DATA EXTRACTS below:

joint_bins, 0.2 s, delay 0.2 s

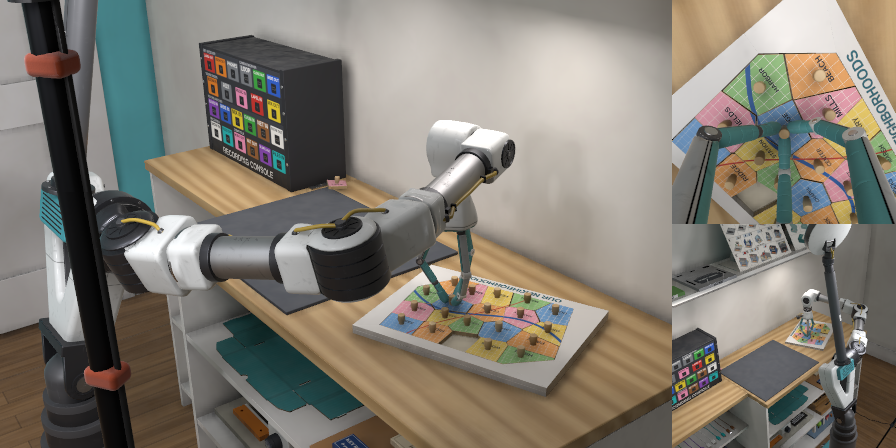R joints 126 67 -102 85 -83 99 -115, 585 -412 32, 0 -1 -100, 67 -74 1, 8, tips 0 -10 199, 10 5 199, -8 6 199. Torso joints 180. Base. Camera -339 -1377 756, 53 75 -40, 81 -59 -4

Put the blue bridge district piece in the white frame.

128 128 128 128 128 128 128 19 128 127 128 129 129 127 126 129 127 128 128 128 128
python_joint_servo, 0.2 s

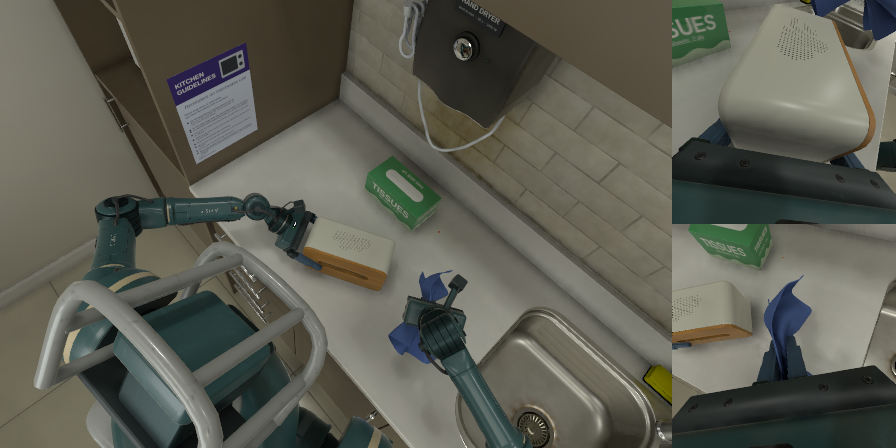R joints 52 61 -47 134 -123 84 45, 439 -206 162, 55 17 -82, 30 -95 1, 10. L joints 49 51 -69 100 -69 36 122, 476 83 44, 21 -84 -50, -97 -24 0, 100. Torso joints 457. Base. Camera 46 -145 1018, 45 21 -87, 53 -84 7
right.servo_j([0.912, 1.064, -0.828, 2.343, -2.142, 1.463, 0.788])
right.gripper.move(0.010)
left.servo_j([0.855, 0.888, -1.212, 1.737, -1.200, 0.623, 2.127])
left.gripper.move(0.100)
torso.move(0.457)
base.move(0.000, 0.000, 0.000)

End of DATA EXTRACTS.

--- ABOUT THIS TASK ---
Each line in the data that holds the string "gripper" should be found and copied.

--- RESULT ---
right.gripper.move(0.010)
left.gripper.move(0.100)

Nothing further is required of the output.